KF-51が使用されるのはまだ先の話である。実際、現在、我々が目にすることができるのは展示用モデルと宣伝用のブックレットだけである。ラインメタル社はドイツ政府が決定を下した15〜18ヶ月後、つまりおよそ半年後に製造を開始すると約束している。
そこから最初の製品が生産されるまでにはさらに半年かかる。
そしてそこから、ウクライナの戦車兵の訓練、ウクライナへの輸送、戦車部隊の展開、戦闘準備の完了までにさらに時間を要する。
つまり、ドイツ政府がラインメタル社の提案を今すぐ承認したとしても、KF-51を使用するウクライナ軍の部隊が戦闘態勢に入れるのは、約3年後という計算になる。
この間に、ウクライナ軍には戦車兵は残っていないかもしれないし、あるいはウクライナ軍自体が存在していないかもしれない。現在のウクライナ軍の状況がすでに壊滅的なものであり、さらに悪化の一途を辿っていることを考えれば、ウクライナが自らの軍事政治的ステータスを急激に変更する可能性もある。
そうなれば、ドイツの新型戦車はこの戦争に間に合わないことになる。さらにもう一つ、この新型戦車を何台生産することができるのかという疑問がある。
レオパルト2は1979年から2015年にかけて、平均ペースで、年間98台生産された。
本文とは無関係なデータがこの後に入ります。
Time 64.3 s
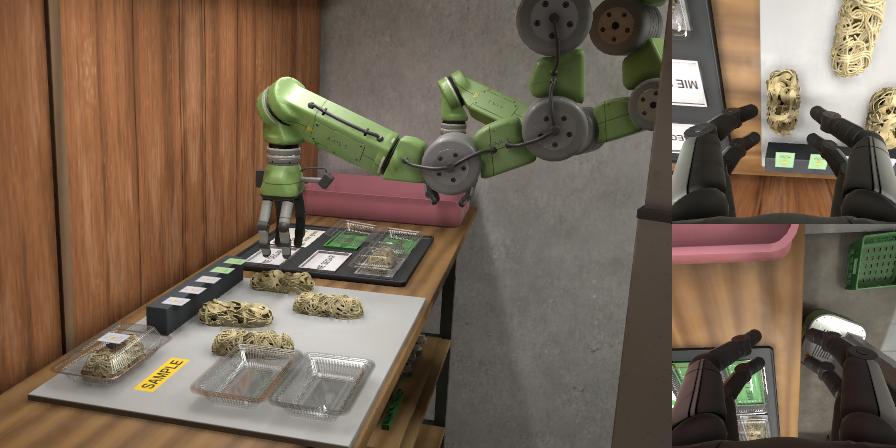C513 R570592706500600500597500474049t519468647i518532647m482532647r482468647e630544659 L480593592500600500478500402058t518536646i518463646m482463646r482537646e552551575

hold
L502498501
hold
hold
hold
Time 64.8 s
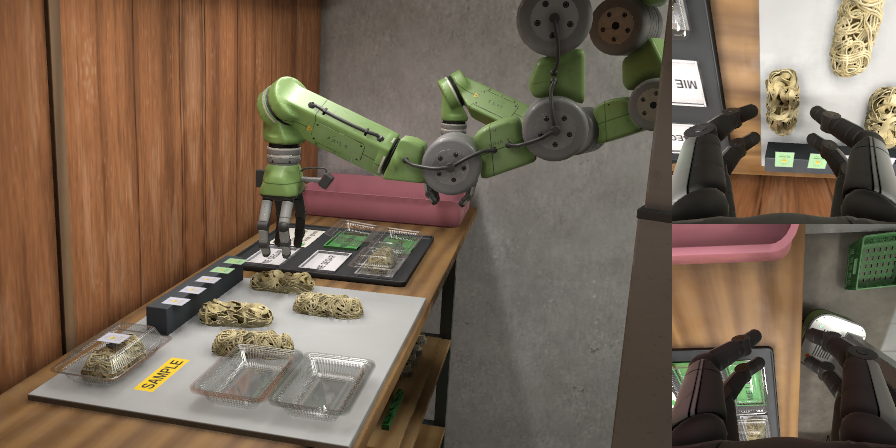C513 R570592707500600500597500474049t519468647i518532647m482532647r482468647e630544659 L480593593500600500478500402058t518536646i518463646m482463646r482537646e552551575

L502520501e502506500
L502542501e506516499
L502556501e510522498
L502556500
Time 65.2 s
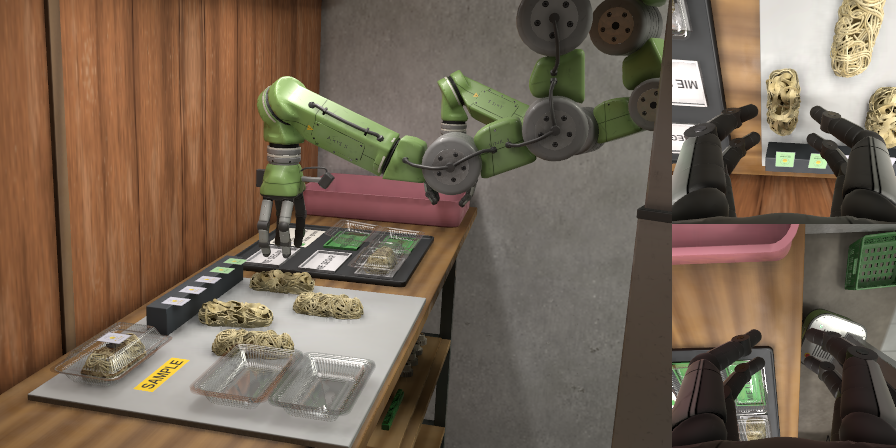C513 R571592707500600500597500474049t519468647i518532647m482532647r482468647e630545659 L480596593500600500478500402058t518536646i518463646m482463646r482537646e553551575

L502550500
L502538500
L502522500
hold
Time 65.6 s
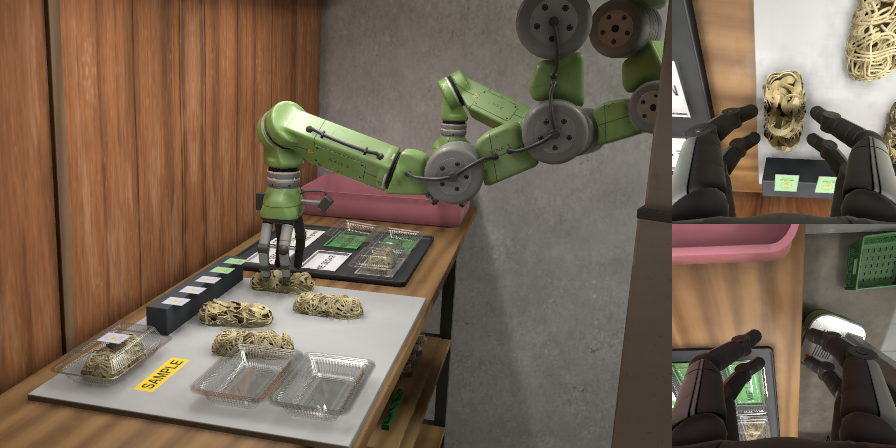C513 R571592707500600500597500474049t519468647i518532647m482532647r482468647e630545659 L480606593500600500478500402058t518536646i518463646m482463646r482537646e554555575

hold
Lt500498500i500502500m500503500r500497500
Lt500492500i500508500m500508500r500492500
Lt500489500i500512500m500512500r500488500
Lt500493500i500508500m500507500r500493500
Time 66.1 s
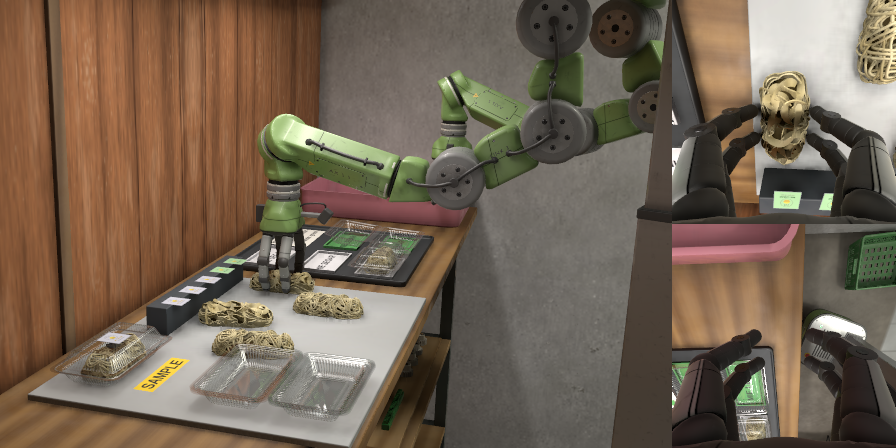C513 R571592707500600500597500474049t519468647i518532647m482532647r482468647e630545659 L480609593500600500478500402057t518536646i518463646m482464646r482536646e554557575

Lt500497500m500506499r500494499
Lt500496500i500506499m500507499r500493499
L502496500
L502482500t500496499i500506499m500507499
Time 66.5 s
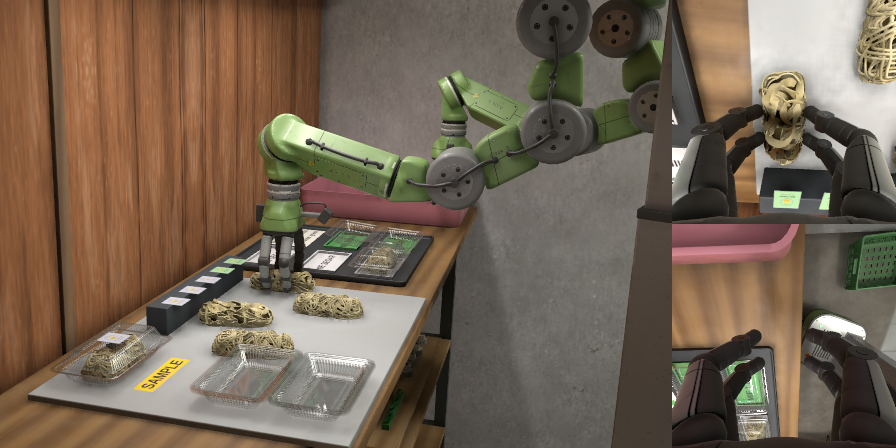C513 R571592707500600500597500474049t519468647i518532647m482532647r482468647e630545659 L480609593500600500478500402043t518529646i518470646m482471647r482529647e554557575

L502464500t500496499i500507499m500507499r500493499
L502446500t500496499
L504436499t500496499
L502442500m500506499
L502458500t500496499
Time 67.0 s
もしKF-51が古いレオパルト2のエンジンとトランスミッションを交換し、新たな砲塔と設備を設置したものであるならば、ラインメタル社は年間およそ120〜150台、つまり半年でおよそ60〜70台、生産することができる。
しかし、この数はウクライナ軍が現実的に成功を期待するにはあまりにも少なすぎる。ともかく、ドイツの防衛企業社長の提案は、ウクライナに対し、現実的な支援よりも多くを期待させていることになる。ラインメタル社は、有名企業であり、第二次世界大戦以前も、大戦中にも、武器を製造していた。そこでロシアはかつて、戦場でこの企業の製品に直面する機会があり、新型も恐れない。
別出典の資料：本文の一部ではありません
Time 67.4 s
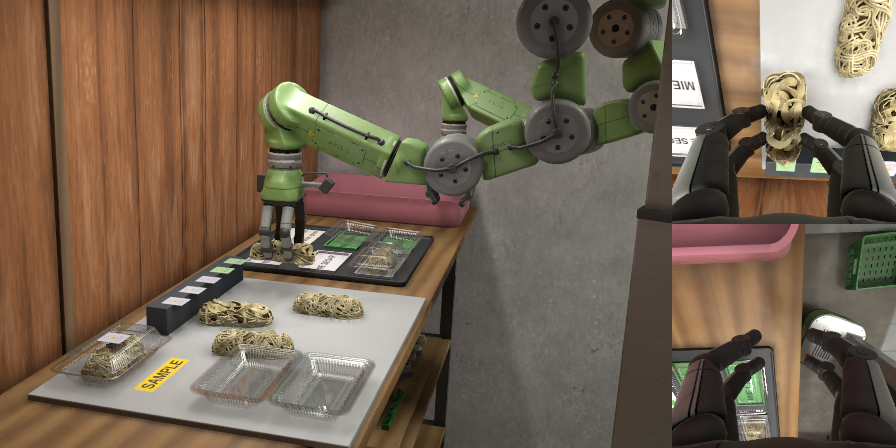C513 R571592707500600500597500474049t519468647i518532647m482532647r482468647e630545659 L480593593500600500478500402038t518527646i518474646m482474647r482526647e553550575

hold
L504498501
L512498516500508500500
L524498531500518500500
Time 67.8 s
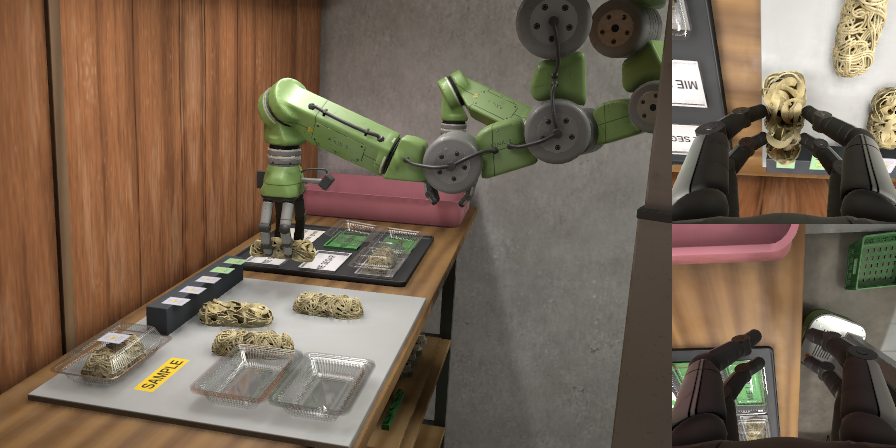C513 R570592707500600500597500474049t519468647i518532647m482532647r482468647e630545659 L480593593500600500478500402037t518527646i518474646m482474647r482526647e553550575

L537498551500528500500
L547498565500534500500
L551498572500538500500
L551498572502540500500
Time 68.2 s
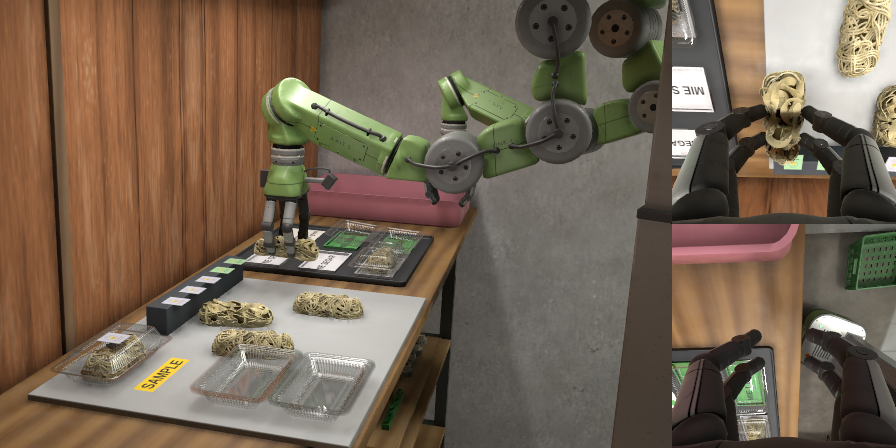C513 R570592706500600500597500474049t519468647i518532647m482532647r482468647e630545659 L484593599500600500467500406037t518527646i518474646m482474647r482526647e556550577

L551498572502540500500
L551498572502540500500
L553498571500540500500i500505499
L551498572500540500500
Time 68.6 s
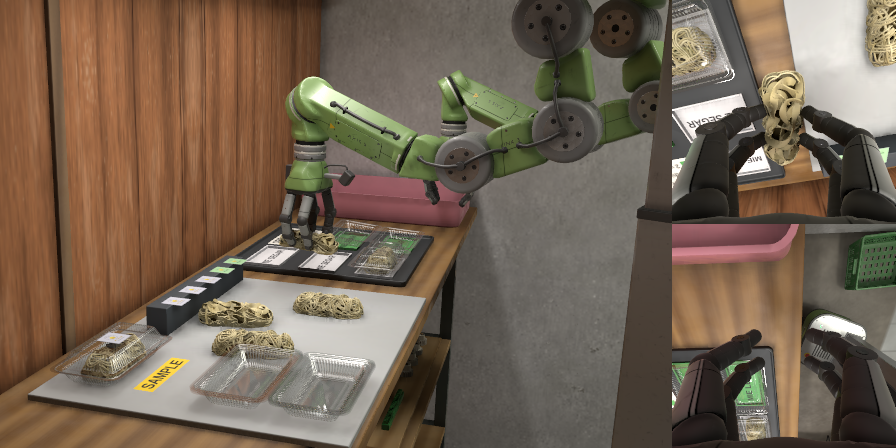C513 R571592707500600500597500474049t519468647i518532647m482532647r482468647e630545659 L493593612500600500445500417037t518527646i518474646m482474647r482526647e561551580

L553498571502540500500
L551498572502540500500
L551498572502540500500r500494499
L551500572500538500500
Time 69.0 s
それよりも興味深いのは、KF-51がそれほど強固なものなのか、またドイツの商業経済紙「ハンデルスブラット」がどのようにこの戦車を評価するかである。

戦車殲滅に対する賞金

一方、ウクライナがKF-51の供与を熱く歓迎することは疑いようもない。ロシアの企業家、知事、そして人気のテレグラム・チャンネルまでもが、西側の最新型戦車の殲滅に賞金を出すと約束している。その額は、たとえば、エイブラムスやレオパルト2で500〜1000万ルーブル(およそ980〜1790万円)となっている。おそらく、KF-51に対しても、レオパルト2と同程度の賞金がかけられるだろう。
もちろん、欧米の戦車は収集され、ロシアの戦車製造会社に送られて研究されるほか、クビンカ戦車博物館のコレクションに加えられる。ウクライナでの戦闘では、敵の装甲車との戦いにおける一定の戦法が作られた。そこには、無人機を使った偵察や自爆ドローン「ランセット」のような無人攻撃機での攻撃などが含まれている。こうした無人機は戦車の攻撃には使用されない。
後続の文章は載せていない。